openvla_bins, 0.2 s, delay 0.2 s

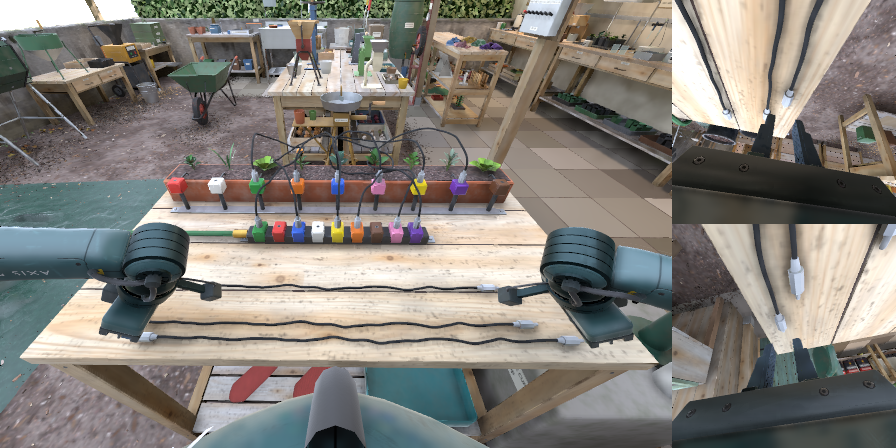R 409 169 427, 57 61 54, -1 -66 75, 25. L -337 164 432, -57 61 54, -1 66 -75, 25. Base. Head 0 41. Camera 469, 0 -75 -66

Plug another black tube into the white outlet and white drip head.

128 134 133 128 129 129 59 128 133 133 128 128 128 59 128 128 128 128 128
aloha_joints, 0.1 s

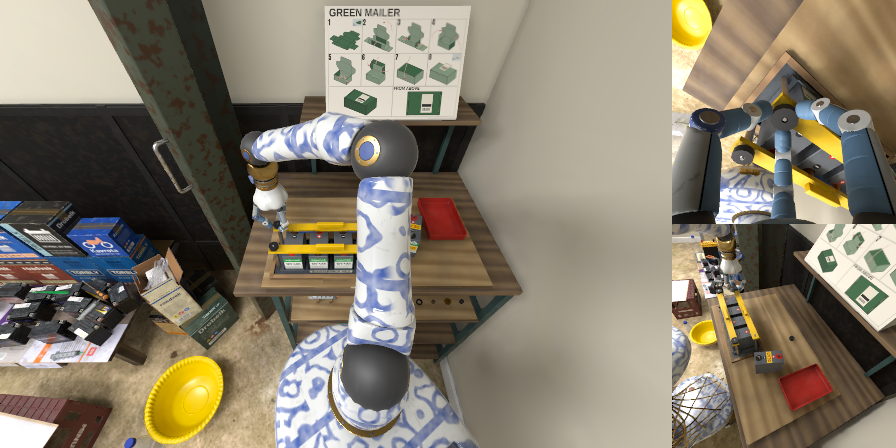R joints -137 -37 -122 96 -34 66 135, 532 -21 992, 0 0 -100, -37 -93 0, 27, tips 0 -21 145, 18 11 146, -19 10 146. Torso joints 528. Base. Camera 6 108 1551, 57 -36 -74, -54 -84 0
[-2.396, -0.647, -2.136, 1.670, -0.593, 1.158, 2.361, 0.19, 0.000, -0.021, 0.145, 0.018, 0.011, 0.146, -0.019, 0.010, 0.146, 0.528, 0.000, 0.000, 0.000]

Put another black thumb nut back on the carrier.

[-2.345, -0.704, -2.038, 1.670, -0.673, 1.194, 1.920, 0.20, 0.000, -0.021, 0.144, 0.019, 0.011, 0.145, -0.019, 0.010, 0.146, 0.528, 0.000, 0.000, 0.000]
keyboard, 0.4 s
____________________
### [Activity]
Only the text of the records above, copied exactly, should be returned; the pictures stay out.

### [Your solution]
openvla_bins, 0.2 s, delay 0.2 s

R 409 169 427, 57 61 54, -1 -66 75, 25. L -337 164 432, -57 61 54, -1 66 -75, 25. Base. Head 0 41. Camera 469, 0 -75 -66

Plug another black tube into the white outlet and white drip head.

128 134 133 128 129 129 59 128 133 133 128 128 128 59 128 128 128 128 128
aloha_joints, 0.1 s

R joints -137 -37 -122 96 -34 66 135, 532 -21 992, 0 0 -100, -37 -93 0, 27, tips 0 -21 145, 18 11 146, -19 10 146. Torso joints 528. Base. Camera 6 108 1551, 57 -36 -74, -54 -84 0
[-2.396, -0.647, -2.136, 1.670, -0.593, 1.158, 2.361, 0.19, 0.000, -0.021, 0.145, 0.018, 0.011, 0.146, -0.019, 0.010, 0.146, 0.528, 0.000, 0.000, 0.000]

Put another black thumb nut back on the carrier.

[-2.345, -0.704, -2.038, 1.670, -0.673, 1.194, 1.920, 0.20, 0.000, -0.021, 0.144, 0.019, 0.011, 0.145, -0.019, 0.010, 0.146, 0.528, 0.000, 0.000, 0.000]
keyboard, 0.4 s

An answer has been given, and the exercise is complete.